L’Aquila, il sindaco Biondi: «La vittoria di Marsilio in Abruzzo apre nuovi scenari»

mercoledì 13 febbraio 17:14 - di Paolo Sturaro

In Abruzzo un risultato importante, quello delle Regionali. Una svolta. «È stato un successo straordinario», afferma Pierluigi Biondi, sindaco dell’Aquila. E sottolinea come sia la prima volta, nella sua storia politica, che Fratelli d’Italia esprima un governatore.

Il centrodestra riconquista la Regione Abruzzo dopo cinque anni. Che valore hanno questi elementi?

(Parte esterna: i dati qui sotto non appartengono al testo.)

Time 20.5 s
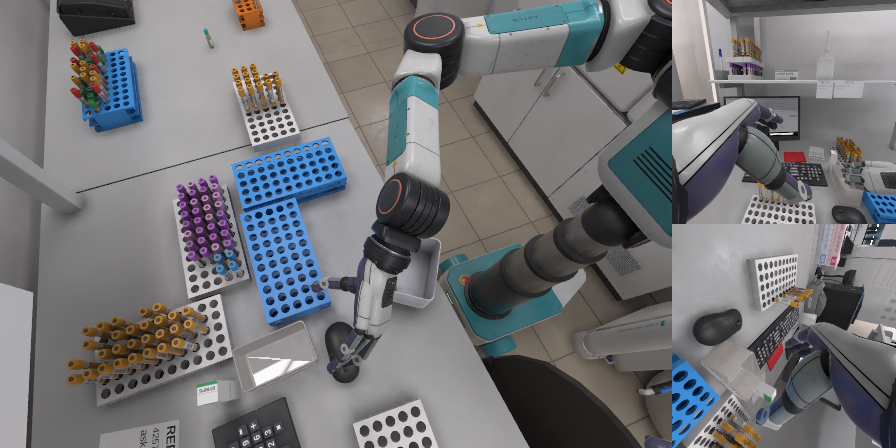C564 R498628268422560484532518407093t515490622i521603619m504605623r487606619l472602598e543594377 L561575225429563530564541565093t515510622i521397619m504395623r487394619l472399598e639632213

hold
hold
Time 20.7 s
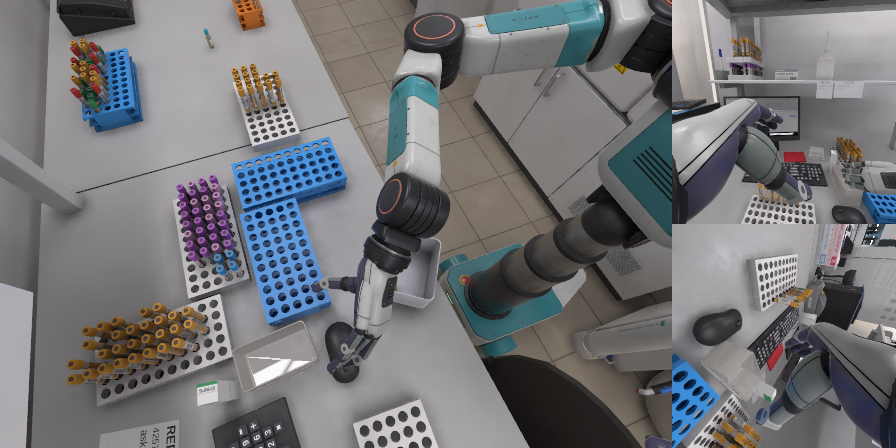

Stiamo parlando di un successo straordinario che, almeno sotto il punto di vista delle percentuali, è andato anche oltre ogni più rosea aspettativa, con il centrosinistra staccato di 17 punti e di ben 28 il Movimento Cinquestelle. La coalizione, composta dai partiti tradizionali e formazioni civiche, ha dimostrato di poter raggiungere qualsiasi risultato e l’Abruzzo ne è una dimostrazione plastica. A questa si aggiunge l’enorme soddisfazione di vedere un presidente, Marco Marsilio, espressione di Fratelli d’Italia che quando è chiamata in causa mette a disposizione degli alleati le migliori competenze ed esperienze.

Che presidente di Regione sarà Marco Marsilio?

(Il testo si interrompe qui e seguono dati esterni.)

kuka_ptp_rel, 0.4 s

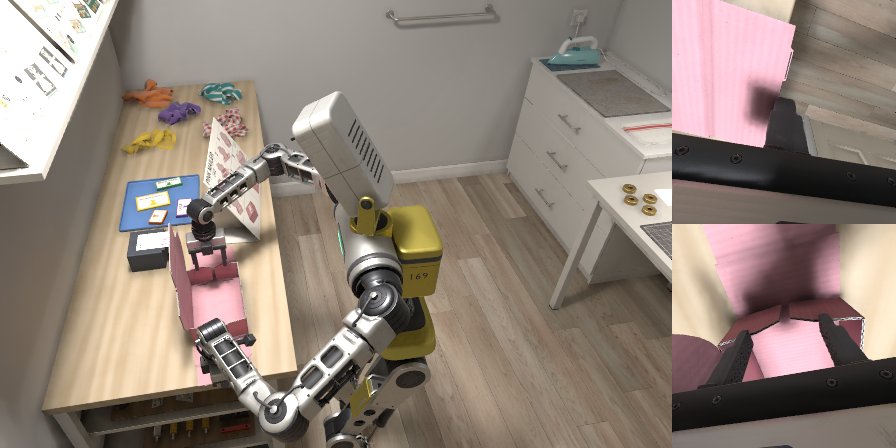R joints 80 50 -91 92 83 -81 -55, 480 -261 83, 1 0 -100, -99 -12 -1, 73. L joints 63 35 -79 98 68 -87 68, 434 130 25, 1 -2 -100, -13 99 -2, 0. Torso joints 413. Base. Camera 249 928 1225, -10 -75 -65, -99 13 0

Conosco Marco Marsilio da tempo, ci unisce un rapporto di amicizia e militanza che mi consente di dire che è il miglior presidente che l’Abruzzo potesse avere. È un maratoneta, quindi è abituato a faticare e confrontarsi con sfide dure come può essere guidare una regione meravigliosa ma complessa come l’Abruzzo.

Non è un mistero che Pierluigi Biondi, che per un periodo sembrava potesse essere l’aspirante presidente, è stato uno dei principali sostenitori della candidatura di Marsilio.

È vero. C’era la possibilità che fossi candidato alla presidenza ma, dopo un confronto con il presidente Meloni, ho ritenuto giusto continuare nel mio lavoro di sindaco. Quando mi è stato chiesto quale potesse essere la personalità in grado di riunire le forze del centrodestra intorno a un progetto unitario e vincente non ho avuto dubbi nell’indicare quello di Marco Marsilio.

Lei è sindaco dell’Aquila e rappresenta Fratelli d’Italia. Nella sua città e nella provincia aquilana Fdi ha raggiunto percentuali importanti superiori ad altri territori abruzzesi. Come vanno letti questi dati?

Vuol dire che quando Fratelli d’Italia è chiamata ad amministrare lo fa bene e che nell’ambito della coalizione non cresce solo la Lega. Su base provinciale il partito ha conquistato l’11,7 per cento e nel capoluogo abruzzese il 14,6 ma ci sono esempi di altri Comuni in cui Fratelli d’Italia ha raggiunto percentuali clamorose come Trasacco, 52,6 per cento, o Navelli con il 45,5.

L’Aquila e l’Abruzzo sono il laboratorio del nuovo centrodestra italiano?

Sicuramente le esperienze che sono state fatte in questa terra sono e saranno un esempio di buon governo dalle quali il centrodestra può ripartire per riconquistare la guida del Paese. Come è stato detto il voto abruzzese non avrà ripercussioni sul piano nazionale, ma si tratta di un’esperienza che, in attesa delle tornate elettorali che riguardano le altre regioni, non si potrà non tener conto per ricostituire un’alleanza credibile, di qualità e, soprattutto, vincente.